Kepolisian Daerah Kalimantan Timur (Polda Kaltim) kembali menunjukkan tajinya dalam memberantas peredaran narkotika. Sebanyak 300 kasus peredaran gelap narkoba berhasil dibongkar beserta penyitaan aset hasil kejahatan senilai lebih dari Rp1 miliar.
Pengungkapan masif ini merupakan hasil kerja keras jajaran kepolisian selama pelaksanaan Operasi Antik Mahakam 2026.

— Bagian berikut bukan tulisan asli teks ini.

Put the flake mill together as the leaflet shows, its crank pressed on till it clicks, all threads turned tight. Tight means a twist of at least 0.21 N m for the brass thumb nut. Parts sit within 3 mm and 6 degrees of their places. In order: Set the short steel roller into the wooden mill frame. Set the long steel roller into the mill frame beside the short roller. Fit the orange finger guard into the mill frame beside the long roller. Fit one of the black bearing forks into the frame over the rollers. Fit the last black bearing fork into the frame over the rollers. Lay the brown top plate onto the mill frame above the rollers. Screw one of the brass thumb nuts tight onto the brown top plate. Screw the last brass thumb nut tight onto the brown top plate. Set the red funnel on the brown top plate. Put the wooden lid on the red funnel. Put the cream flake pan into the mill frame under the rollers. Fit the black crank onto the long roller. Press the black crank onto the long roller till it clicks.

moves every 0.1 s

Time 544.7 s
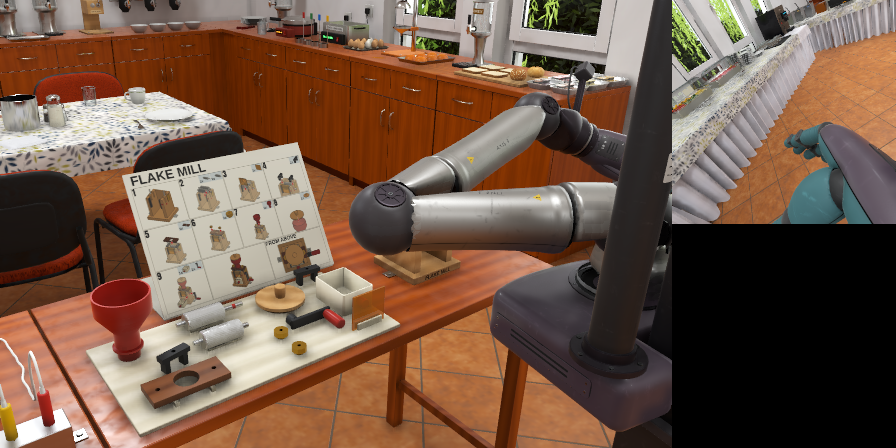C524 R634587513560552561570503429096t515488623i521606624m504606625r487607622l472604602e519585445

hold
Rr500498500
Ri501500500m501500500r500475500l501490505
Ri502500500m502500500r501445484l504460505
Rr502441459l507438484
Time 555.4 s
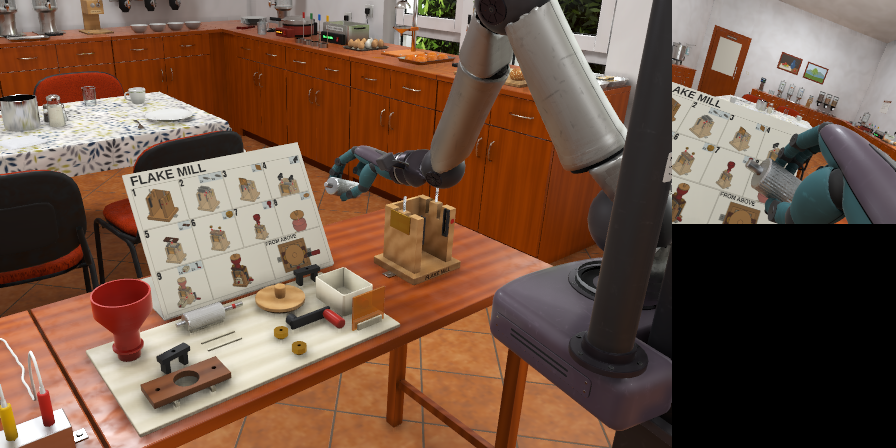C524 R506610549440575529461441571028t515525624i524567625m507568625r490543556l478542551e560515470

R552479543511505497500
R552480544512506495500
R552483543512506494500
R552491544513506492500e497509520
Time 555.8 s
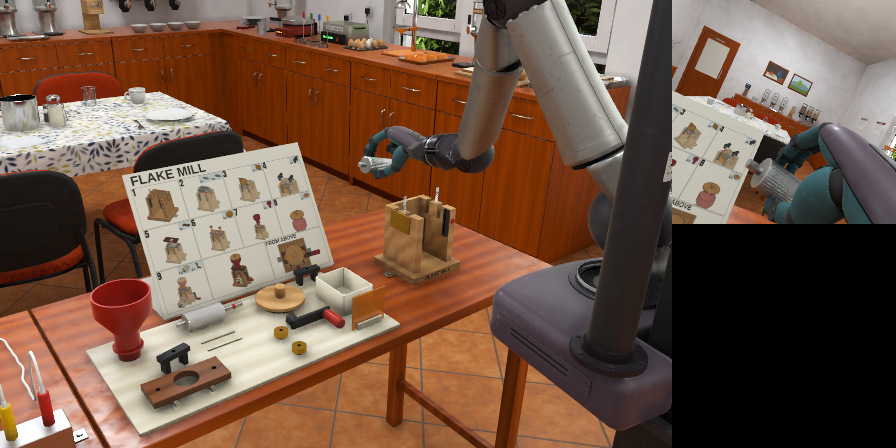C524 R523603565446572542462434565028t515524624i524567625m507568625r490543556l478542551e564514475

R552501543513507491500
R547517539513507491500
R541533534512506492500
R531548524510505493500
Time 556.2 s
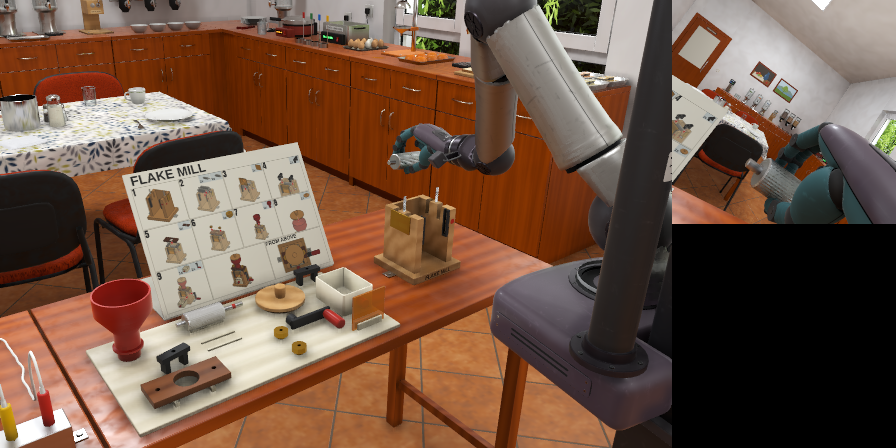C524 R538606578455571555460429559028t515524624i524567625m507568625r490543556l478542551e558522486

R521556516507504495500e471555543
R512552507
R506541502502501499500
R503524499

Kegiatan gelar perkara dan rilis pers resmi dilakukan langsung di Markas Polda Kaltim, Balikpapan, pada Jumat, 31 Juli 2026, menandai berakhirnya operasi kewilayahan berskala besar tersebut.

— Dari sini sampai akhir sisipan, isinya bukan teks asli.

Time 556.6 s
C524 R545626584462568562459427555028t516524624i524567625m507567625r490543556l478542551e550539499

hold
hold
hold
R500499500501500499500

Operasi Antik Mahakam 2026 digagas sebagai bentuk penindakan tegas terhadap jaringan narkotika yang beroperasi di wilayah hukum Kalimantan Timur. Operasi ini berlangsung secara intensif selama 20 hari berturut-turut, terhitung sejak 10 Juli hingga 30 Juli 2026.
Selama hampir tiga pekan pelaksanaannya, seluruh satuan reserse narkoba di tingkat polda maupun polres jajaran diterjunkan untuk memetakan, menyelidiki, dan melakukan penggerebekan di berbagai titik rawan peredaran obat-obatan terlarang. Langkah taktis ini diinstruksikan guna memutus rantai pasok narkotika menjelang paruh kedua tahun 2026.
Dalam paparannya, kepolisian merilis angka yang cukup mengejutkan. Dari 300 kasus yang diungkap, aparat berhasil meringkus 351 orang tersangka. Berdasarkan demografi pelaku, terdapat 309 tersangka laki-laki dan 42 tersangka perempuan yang kini harus berhadapan dengan proses hukum.
Barang bukti yang diamankan di atas meja rilis menunjukkan skala peredaran yang tidak main-main. Aparat menyita 3.180 gram narkotika jenis Sabu, 15,17 gram Ganja, 84 butir pil Ekstasi, serta 12.506 butir obat keras jenis LL. Tidak hanya berfokus pada barang haram, kepolisian juga menerapkan tindak pidana pencucian uang (TPPU) dengan membekukan serta menyita aset milik para sindikat senilai lebih dari Rp1 miliar.